Tomina Province is divided into five municipalities which are partly further subdivided into cantons.

| Section | Municipality | Inhabitants (2001) | Seat | Inhabitants (2001) |
|---|---|---|---|---|
| 1st | Padilla Municipality | 12,562 | Padilla | 2,714 |
| 2nd | Tomina Municipality | 9,060 | Tomina | 983 |
| 3rd | Sopachuy Municipality | 7,241 | Sopachuy | 1,478 |
| 4th | Villa Alcalá Municipality | 4,034 | Villa Alcalá | 838 |
| 5th | El Villar Municipality | 4,585 | El Villar | 486 |

== The people ==
The people are predominantly indigenous citizens of Quechuan descent.

| Ethnic group | Padilla Municipality (%) | Tomina Municipality (%) | Sopachuy Municipality (%) | Villa Alcalá Municipality (%) | El Villar Municipality (%) |
|---|---|---|---|---|---|
| Quechua | 55.1 | 83.8 | 84.5 | 29.9 | 55.2 |
| Aymara | 0.5 | 0.3 | 0.2 | 0.0 | 0.2 |
| Guaraní, Chiquitos, Moxos | 0.6 | 0.0 | 0.2 | 0.0 | 0.7 |
| Not indigenous | 43.5 | 15.8 | 147 | 68.5 | 43.3 |
| Other indigenous groups | 0.3 | 0.2 | 0.4 | 1.5 | 0.5 |

Ref.: obd.descentralizacion.gov.bo

== Languages ==
The languages spoken in the province are mainly Spanish and Quechua.

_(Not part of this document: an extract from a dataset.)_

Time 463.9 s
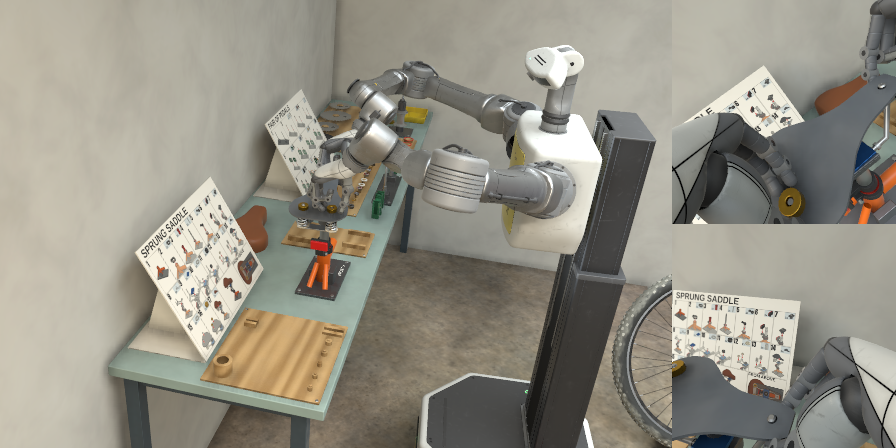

| Language | Padilla Municipality | Tomina Municipality | Sopachuy Municipality | Villa Alcalá Municipality | El Villar Municipality |
|---|---|---|---|---|---|
| Quechua | 2,181 | 7,831 | 6,261 | 1,167 | 1,264 |
| Aymara | 29 | 23 | 10 | 7 | 15 |
| Guaraní | 6 | 4 | 3 | 3 | 1 |
| Another native | 2 | 2 | 3 | 1 | 0 |
| Spanish | 11,585 | 4,418 | 3,003 | 3,576 | 4,190 |
| Foreign | 27 | 12 | 9 | 9 | 4 |
| Only native | 250 | 4,036 | 3,791 | 176 | 146 |
| Native and Spanish | 1,951 | 3,803 | 2,478 | 997 | 1,123 |
| Only Spanish | 9,635 | 616 | 526 | 2,579 | 3,067 |

== Tourist attractions ==
Padilla Municipality is situated within the Iñao National Park and Integrated Management Natural Area.